The experience of PHM Scotland demonstrates that local PHMs need “a range of perspectives […] with a willingness to adapt to one another’s perspective” in their steering groups. Involving both academics and health/community practitioners, united by a “passion for improved population health”, PHM Scotland led a very successful participatory action research initiative and developed a People’s Health Manifesto that’s now being used for advocacy at the political level. This was possible because “those who have become active in PHM Scotland have often adapted their pattern of work”, and “those involved in the steering group had their thinking challenged and stretched by the encounter with people with similar values but with very different perspective and experience”.
PHM Kenya advises to plan in advance on how to handle conflicts among members before they happen and to be sure that all value solidarity so that the movement does not suffer.
Relationships with “life as a whole”
Relationships can be not only among people but include links with nature (land, plants, animals), the Earth, and the transcendent (the spiritual/immaterial world, the ancestors). In the vision of many Indigenous people, for example in Latin America, to speak about health is to speak about the wellbeing of all this and the balance between all the elements. For example, in the city of Porto Alegre a public health intervention was successful in mobilising (with) the community because it started off by recognising the spiritual roots of the link between water and life (referring to “the divinity of water”). This recognition, backed by good will and honest collaboration, helped to build trust and mutual understanding, which were key for the success of the project. As a result, the marginalised community became more and more able to assert its rights.
Wellbeing and pleasure in doing things together
As activists in a health movement, we should (also) care about our own health! In many cases, however, we seem to struggle with balancing activism and wellbeing: overcommitment, long tiring meetings, stressful travel, challenges of working with few resources and great ambitions, managing conflict, and so on. Some PHM groups have decided to place the wellbeing generated by participating in activism at the centre.

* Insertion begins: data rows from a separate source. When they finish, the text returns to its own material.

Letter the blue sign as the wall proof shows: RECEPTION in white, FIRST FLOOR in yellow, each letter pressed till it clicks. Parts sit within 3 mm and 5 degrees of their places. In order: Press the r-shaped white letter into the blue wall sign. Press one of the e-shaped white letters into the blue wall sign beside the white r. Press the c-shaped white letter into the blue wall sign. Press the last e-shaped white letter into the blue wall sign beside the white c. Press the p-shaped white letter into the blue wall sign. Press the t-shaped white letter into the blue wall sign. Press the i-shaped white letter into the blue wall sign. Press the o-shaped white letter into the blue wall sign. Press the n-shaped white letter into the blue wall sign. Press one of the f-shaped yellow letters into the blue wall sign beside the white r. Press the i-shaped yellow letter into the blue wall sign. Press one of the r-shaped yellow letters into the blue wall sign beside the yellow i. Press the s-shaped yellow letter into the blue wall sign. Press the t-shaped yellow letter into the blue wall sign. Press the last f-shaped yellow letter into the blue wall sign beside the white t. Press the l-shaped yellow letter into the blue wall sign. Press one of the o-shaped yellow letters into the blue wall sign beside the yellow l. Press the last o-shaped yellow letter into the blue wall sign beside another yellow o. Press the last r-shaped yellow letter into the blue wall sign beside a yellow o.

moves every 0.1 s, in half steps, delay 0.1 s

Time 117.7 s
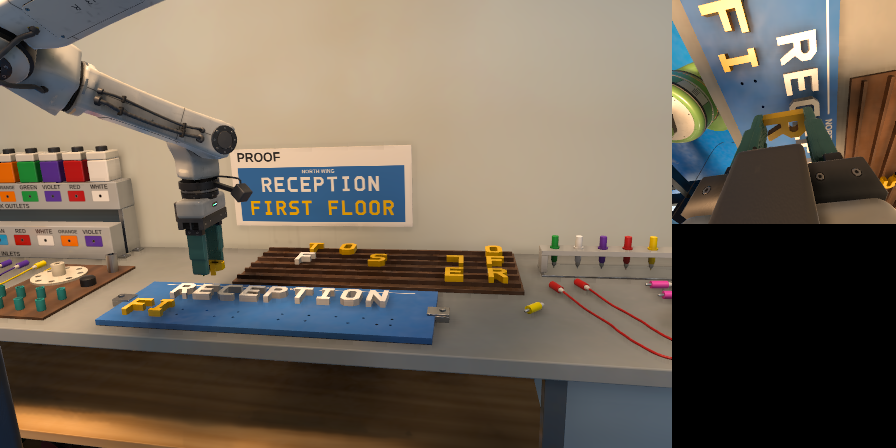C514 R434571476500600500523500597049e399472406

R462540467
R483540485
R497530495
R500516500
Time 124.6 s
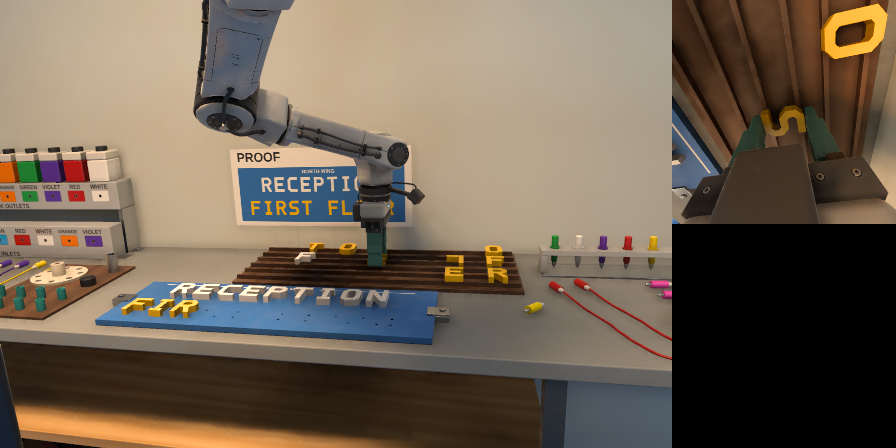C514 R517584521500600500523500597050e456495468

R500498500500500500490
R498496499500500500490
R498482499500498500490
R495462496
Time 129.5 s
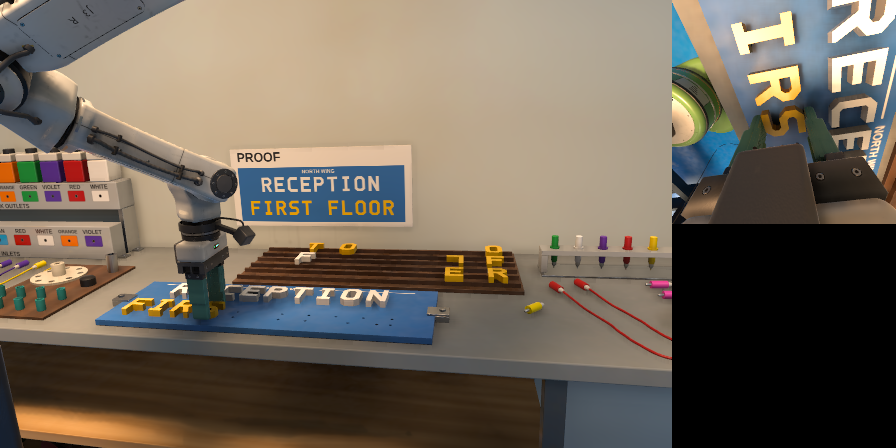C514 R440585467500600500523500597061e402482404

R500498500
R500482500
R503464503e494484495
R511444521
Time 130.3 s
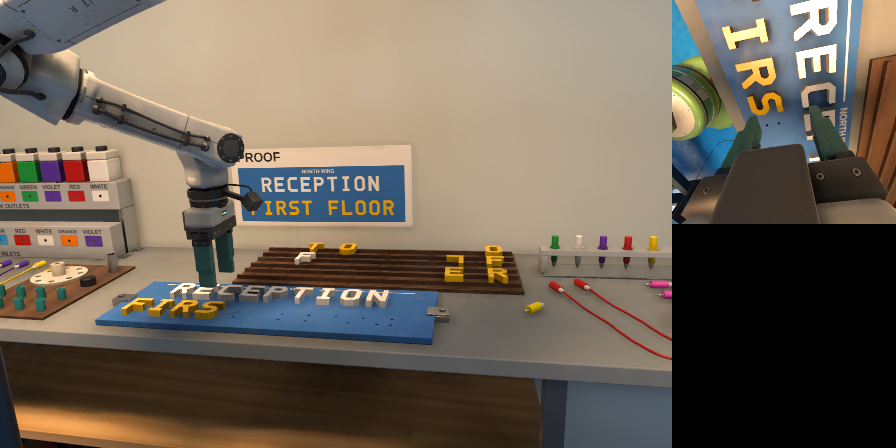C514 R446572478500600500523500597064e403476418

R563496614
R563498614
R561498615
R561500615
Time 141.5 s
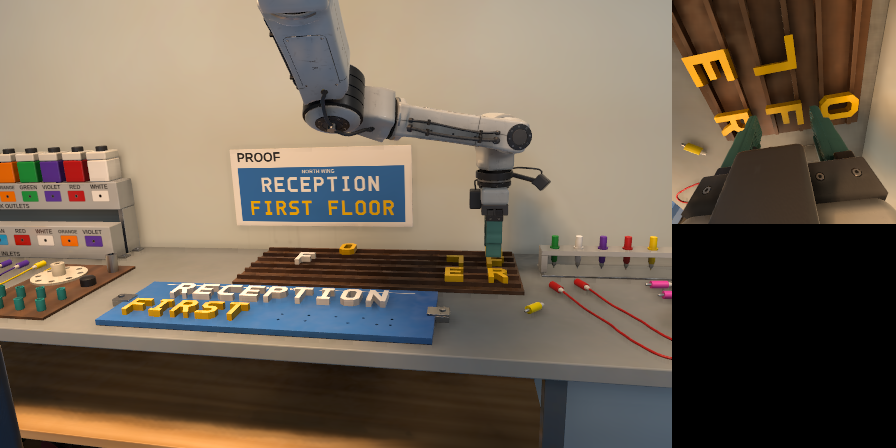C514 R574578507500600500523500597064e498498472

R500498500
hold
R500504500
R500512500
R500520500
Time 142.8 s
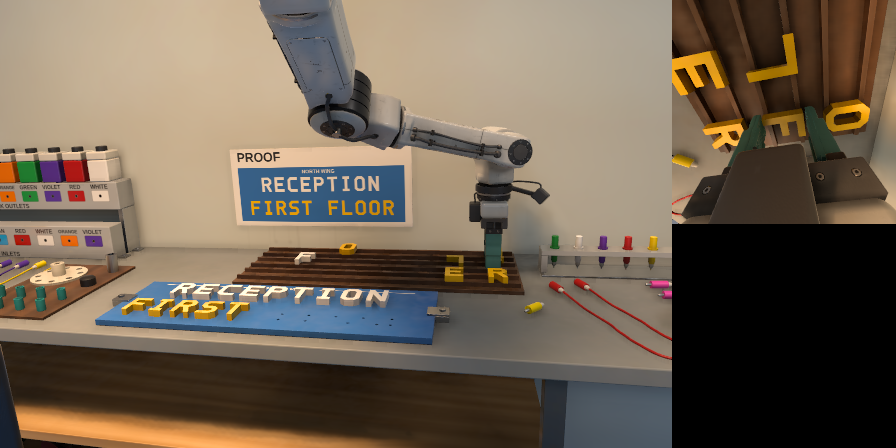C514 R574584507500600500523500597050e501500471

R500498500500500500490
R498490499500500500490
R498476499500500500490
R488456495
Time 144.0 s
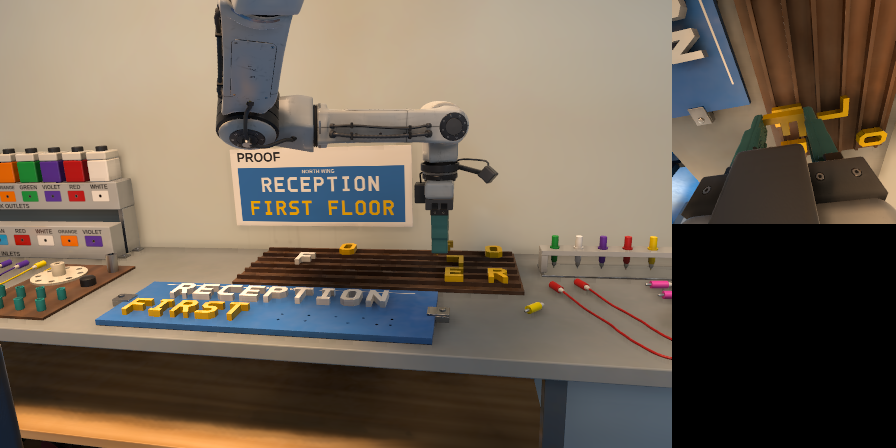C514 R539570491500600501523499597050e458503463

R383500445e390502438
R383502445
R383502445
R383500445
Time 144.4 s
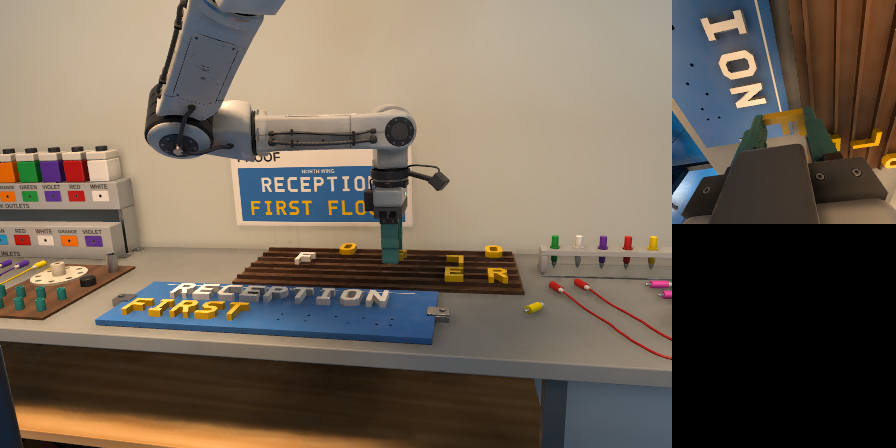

Since family relations are meaningful for everyone, in the meetings of the Jarilla network in Argentina participants bring their children, and there’s a dedicated space for them in the activities. Moreover, they pay attention to aspects such as the setting of the meeting (in beautiful, natural spaces), preparing and eating meals together, and including dance and music as these are considered important aspects of “being well, together”. This is particularly important in the Jarilla network because they believe that if people participate out of pleasure, they will feel free, and the positive feelings will be regenerated for the benefit of all.
Some groups, such as the popular health movement Laicrimpo Salud, explain this using the concept of “alegremia”, the happiness that flows through our bodies – a key determinant of our health!
PHM in India also values this “immaterial” contribution that’s generated when people share something. In the mobilisation that led to the first People’s Health Assembly and the creation of PHM in India, new partners shared dimensions beyond knowledge, skills, and finances. They
“brought new confidence and new optimism. Groups working in the field or in isolation experienced the warmth of peer recognition of their work from others working for the same cause.”.
1The Jarilla network originally spoke of “medicinal plants” as there was an interest, particularly from health workers, to know more about their active principles. With time, people realised that there are many plants that do not only heal, but help to stay healthy, besides making people happier through their presence and beauty. In the words of a Jarilla network member: “We share with the plants a time and a space in our home, the Earth, and we complement each other together with all the other beings. Speaking about “medicinal plants” conveys a utilitarian vision that we do not want. We prefer to call them ‘plants for health’”.